Três municípios recebem primeiras doses da vacina de dose única contra a dengue.
A estratégia tem como objetivo avaliar os resultados da
cobertura vacinal de pelo menos 50% dos moradores dessas cidades. O
público-alvo é formado por pessoas de 15 a 59 anos.

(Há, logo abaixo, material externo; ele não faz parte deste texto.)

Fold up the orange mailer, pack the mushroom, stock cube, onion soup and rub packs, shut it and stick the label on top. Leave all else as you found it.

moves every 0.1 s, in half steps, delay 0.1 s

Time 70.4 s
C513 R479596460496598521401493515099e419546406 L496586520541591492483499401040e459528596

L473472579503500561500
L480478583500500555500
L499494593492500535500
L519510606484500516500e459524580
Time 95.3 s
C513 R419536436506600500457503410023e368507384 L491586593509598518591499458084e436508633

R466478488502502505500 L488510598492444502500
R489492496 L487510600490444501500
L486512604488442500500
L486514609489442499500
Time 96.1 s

As doses fazem parte do contrato firmado entre o Ministério
da Saúde e o Instituto Butantan para a aquisição de 3,9 milhões de vacinas, que
serão distribuídas exclusivamente pelo SUS. O investimento total é de R$ 368
milhões. Segundo a pasta, o primeiro lote, com 1,3 milhão de doses, também será
destinado à imunização de profissionais da atenção primária que atuam nas
unidades básicas de saúde (UBS).
Ampliação da estratégia de imunização
O acordo prevê ainda a transferência da tecnologia
desenvolvida pelo Instituto Butantan para a empresa chinesa WuXi Vaccines, o
que poderá ampliar gradualmente a capacidade de produção nacional em até 30
vezes.
A estratégia de imunização começará pelos adultos de 59 anos
e será expandida de forma progressiva para faixas etárias mais jovens, até
alcançar pessoas a partir dos 15 anos.
Atualmente, o SUS também disponibiliza a vacina contra a
dengue produzida por um laboratório japonês, indicada para adolescentes de 10 a
14 anos e aplicada em duas doses. Desde a incorporação do imunizante, em 2024,
foram distribuídas 11,1 milhões de doses, das quais 7,8 milhões foram
efetivamente administradas.
Eficácia da vacina de dose única
A vacina contra a dengue desenvolvida pelo Instituto Butantan
foi aprovada pela Agência Nacional de Vigilância Sanitária (Anvisa) após a
análise de dados de cinco anos de acompanhamento de 16 mil voluntários
participantes do ensaio clínico.
Na faixa etária de 12 a 59 anos, o imunizante apresentou
eficácia geral de 74,7% e proteção de 91,6% contra casos graves da doença e
quadros com sinais de alarme.
Além disso, a vacina também se mostrou eficaz em reduzir a
carga viral em pessoas infectadas pelo vírus da dengue. A conclusão foi
publicada na revista The Lancet Regional Health - Americas. Segundo a pesquisa,
embora alguns vacinados tenham apresentado infecção após a imunização, a
quantidade de vírus foi significativamente menor em comparação com os
participantes não vacinados, o que tende a resultar em quadros menos graves da
doença.
Para o levantamento, os pesquisadores analisaram amostras de
365 voluntários que apresentaram dengue sintomática entre 2016 e 2021, em 14
estados brasileiros.
Número de casos de dengue
Em 2025, o Brasil registrou 1.705.535 casos prováveis de
dengue, segundo dados do Ministério da Saúde. No ano passado, a doença provocou
1.776 mortes, enquanto outros 207 óbitos ainda estão sob investigação. Os dados
constam no Painel de Monitoramento das Arboviroses da pasta.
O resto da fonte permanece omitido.